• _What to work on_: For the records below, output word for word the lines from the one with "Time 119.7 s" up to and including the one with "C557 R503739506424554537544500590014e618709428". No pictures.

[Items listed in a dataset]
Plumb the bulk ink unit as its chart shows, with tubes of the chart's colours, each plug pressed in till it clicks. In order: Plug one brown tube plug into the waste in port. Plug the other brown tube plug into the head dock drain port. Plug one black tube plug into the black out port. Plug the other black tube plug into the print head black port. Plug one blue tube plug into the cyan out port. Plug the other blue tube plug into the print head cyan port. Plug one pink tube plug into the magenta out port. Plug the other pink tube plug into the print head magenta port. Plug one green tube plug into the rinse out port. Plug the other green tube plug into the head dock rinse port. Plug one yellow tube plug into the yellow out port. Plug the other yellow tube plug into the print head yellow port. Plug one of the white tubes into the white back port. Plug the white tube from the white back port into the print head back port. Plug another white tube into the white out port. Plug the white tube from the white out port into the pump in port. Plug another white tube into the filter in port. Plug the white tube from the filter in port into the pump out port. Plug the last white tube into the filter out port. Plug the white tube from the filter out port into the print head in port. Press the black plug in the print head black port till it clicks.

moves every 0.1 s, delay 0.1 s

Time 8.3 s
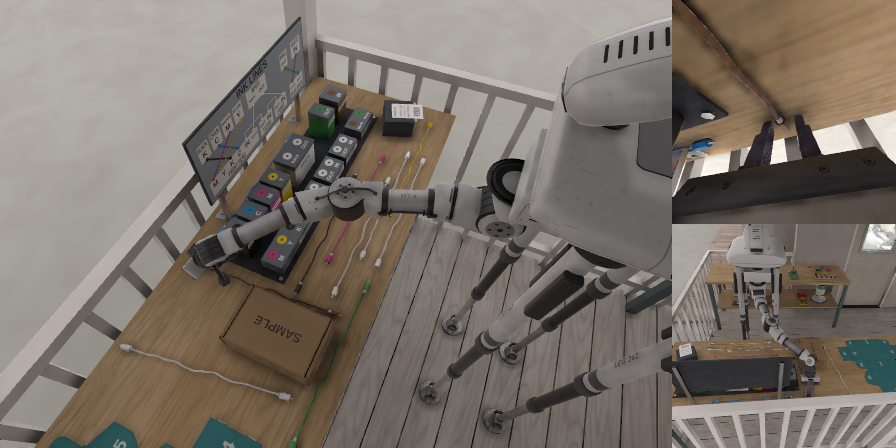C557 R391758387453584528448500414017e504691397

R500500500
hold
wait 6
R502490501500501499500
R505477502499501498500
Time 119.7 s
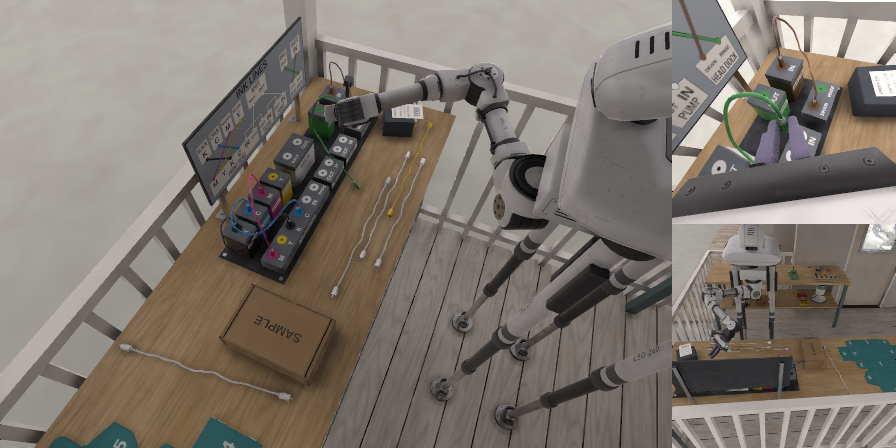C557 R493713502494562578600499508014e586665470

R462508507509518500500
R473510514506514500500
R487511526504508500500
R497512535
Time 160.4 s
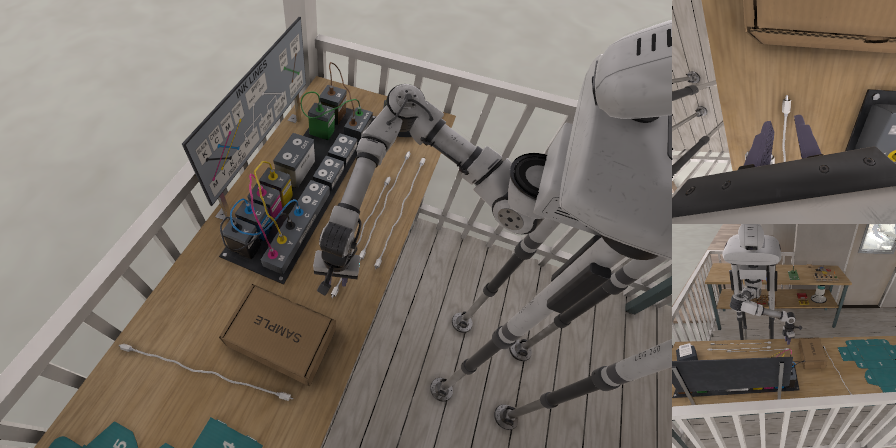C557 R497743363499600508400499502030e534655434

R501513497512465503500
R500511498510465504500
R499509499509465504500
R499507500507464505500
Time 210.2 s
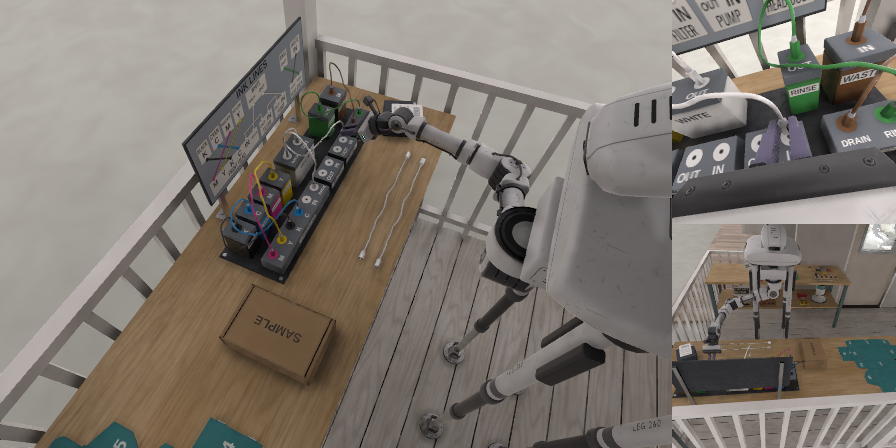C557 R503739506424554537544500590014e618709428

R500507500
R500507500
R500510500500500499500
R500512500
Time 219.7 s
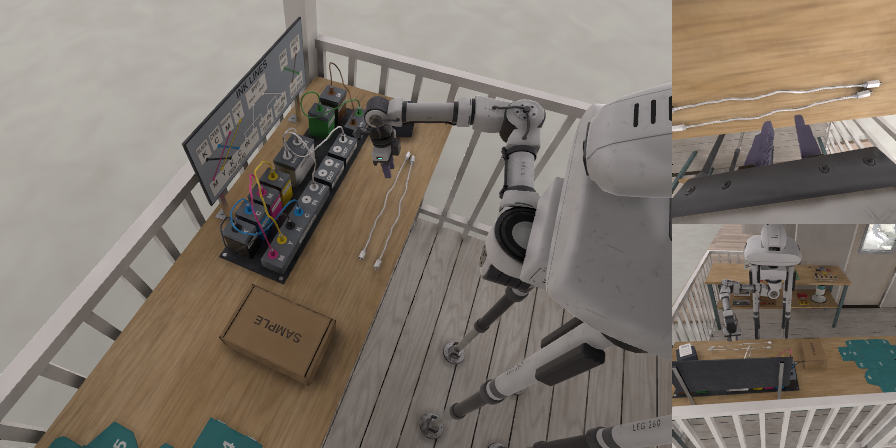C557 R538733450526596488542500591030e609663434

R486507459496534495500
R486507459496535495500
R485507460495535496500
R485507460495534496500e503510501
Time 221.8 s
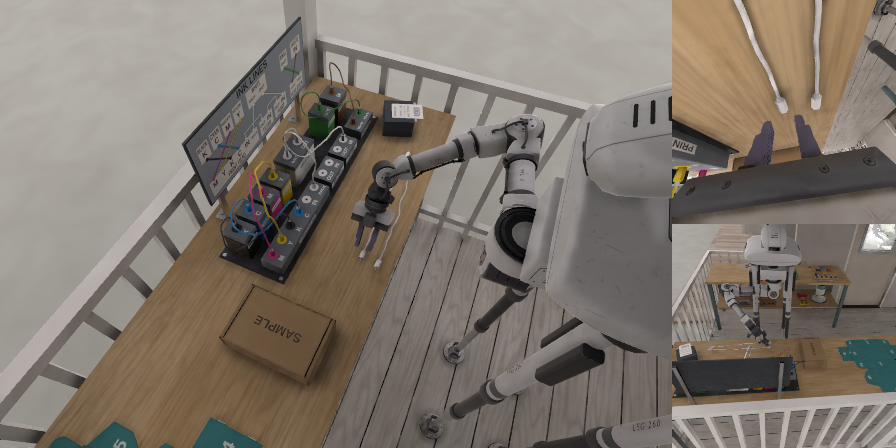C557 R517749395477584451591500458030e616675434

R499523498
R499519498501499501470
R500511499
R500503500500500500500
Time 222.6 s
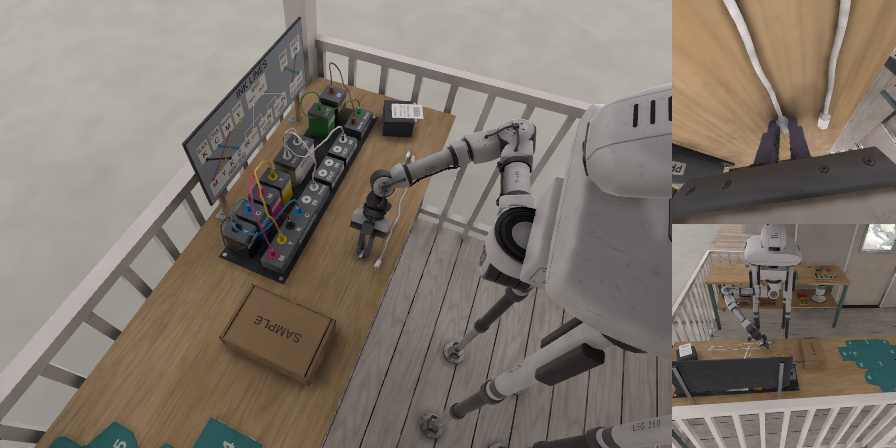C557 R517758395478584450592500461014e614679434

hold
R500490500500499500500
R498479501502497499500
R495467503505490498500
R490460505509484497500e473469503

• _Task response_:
Time 119.7 s
C557 R493713502494562578600499508014e586665470

R462508507509518500500
R473510514506514500500
R487511526504508500500
R497512535
Time 160.4 s
C557 R497743363499600508400499502030e534655434

R501513497512465503500
R500511498510465504500
R499509499509465504500
R499507500507464505500
Time 210.2 s
C557 R503739506424554537544500590014e618709428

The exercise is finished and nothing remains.